Het Atotonilco-plateau is de opmaat naar een regio met bergpanorama's, waar veranderingen in hoogte en vegetatie al voelbaar zijn na het passeren van de omgeving van Mineral del Monte. Van dennen en eiken gingen we naar mezauites, huizaches en cactussen in een stuk van slechts 30 of 40 kilometer.

Vanaf de 2.080 m hoogte van de mesa waar Atotonilco zich bevindt, kruisen de waterstromen het binnenste van de aarde om later te verschijnen in bronnen van zwavelhoudend water, in semi-aride ravijnen, die naar het westen eindigen in de Amajac-rivier, bij 1700, 1500, 1300 m hoogte, lager en lager.
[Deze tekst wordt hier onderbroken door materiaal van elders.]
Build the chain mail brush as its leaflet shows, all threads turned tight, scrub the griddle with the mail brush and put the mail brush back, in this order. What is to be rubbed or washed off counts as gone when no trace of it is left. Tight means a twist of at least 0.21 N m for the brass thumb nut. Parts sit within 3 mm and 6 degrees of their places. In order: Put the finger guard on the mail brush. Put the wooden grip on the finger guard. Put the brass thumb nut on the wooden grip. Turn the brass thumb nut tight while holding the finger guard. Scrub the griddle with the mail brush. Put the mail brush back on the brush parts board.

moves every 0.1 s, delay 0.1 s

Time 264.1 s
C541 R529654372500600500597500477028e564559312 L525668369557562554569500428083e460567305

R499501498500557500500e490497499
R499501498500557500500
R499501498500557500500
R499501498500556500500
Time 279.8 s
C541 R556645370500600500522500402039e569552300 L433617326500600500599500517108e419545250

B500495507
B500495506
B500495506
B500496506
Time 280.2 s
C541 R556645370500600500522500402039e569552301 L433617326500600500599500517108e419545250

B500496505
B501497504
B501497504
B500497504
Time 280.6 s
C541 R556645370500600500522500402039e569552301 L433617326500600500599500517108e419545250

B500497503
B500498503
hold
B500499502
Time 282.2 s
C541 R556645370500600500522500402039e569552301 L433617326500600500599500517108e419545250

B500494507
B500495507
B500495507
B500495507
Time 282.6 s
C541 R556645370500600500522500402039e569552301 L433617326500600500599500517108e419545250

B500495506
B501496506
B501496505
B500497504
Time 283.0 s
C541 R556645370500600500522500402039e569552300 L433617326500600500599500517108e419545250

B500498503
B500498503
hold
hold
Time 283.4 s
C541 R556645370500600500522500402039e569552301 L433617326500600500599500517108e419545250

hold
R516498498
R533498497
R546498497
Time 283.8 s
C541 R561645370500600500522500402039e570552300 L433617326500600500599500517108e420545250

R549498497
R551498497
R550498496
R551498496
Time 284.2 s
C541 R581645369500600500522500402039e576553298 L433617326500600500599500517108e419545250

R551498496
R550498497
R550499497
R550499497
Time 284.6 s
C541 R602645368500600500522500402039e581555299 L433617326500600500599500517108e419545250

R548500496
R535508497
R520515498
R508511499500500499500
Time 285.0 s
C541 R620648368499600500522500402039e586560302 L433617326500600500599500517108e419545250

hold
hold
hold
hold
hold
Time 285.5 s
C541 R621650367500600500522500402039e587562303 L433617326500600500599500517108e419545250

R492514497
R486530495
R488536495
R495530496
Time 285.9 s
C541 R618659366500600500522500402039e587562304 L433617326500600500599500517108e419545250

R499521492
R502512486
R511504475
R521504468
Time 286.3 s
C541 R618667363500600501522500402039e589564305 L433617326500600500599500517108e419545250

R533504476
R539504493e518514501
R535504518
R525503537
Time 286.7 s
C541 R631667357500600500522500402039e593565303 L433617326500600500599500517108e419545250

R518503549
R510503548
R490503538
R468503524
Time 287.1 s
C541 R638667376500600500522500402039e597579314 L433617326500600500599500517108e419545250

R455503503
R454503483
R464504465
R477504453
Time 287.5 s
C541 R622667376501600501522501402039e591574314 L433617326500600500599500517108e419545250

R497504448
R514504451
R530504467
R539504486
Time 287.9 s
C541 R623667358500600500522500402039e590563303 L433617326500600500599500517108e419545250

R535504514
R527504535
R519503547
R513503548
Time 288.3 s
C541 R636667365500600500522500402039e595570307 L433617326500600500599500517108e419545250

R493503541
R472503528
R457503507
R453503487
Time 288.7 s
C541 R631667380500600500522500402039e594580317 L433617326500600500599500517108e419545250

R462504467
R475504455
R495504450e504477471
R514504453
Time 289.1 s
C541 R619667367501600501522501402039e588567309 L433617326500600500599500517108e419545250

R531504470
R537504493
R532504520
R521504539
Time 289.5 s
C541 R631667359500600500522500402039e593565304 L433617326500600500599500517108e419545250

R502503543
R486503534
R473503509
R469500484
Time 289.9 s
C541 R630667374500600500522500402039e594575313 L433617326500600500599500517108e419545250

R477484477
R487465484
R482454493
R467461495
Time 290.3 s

Daar, waar de bergen besluiten samen te komen om natuurlijke bruggen te vormen die door rivieren worden doorboord; waar de hitte overweldigt en het groen voor de regens verfrist.

ALS JE NAAR ATOTONILCO THE GREAT GAAT

Neem snelweg nr. 130 naar Pachuca. Als u deze stad op 34 km afstand passeert, ligt de stad Atotonilco.

Naar de boerderij van San José: het is bereikbaar via snelweg nr. 105 richting Huejutla, zeven kilometer verder, sla rechtsaf de onverharde weg op naar de stad San José Zoquital, waar de boerderij zich bevindt. Het is niet gemakkelijk om het te bezoeken, aangezien het momenteel bewoond wordt.

Exhacienda de El Zoquital: neem op dezelfde manier de richting van Huejutla en sla 10 km verder linksaf over de onverharde weg om de stad El Zoquital te bereiken, waar de Hacienda San Nicolás Zoquital zich bevindt.

Pin
Send
Share
Send

Video: tropical azteca de atotonilco el grande parte2 (Mei 2024).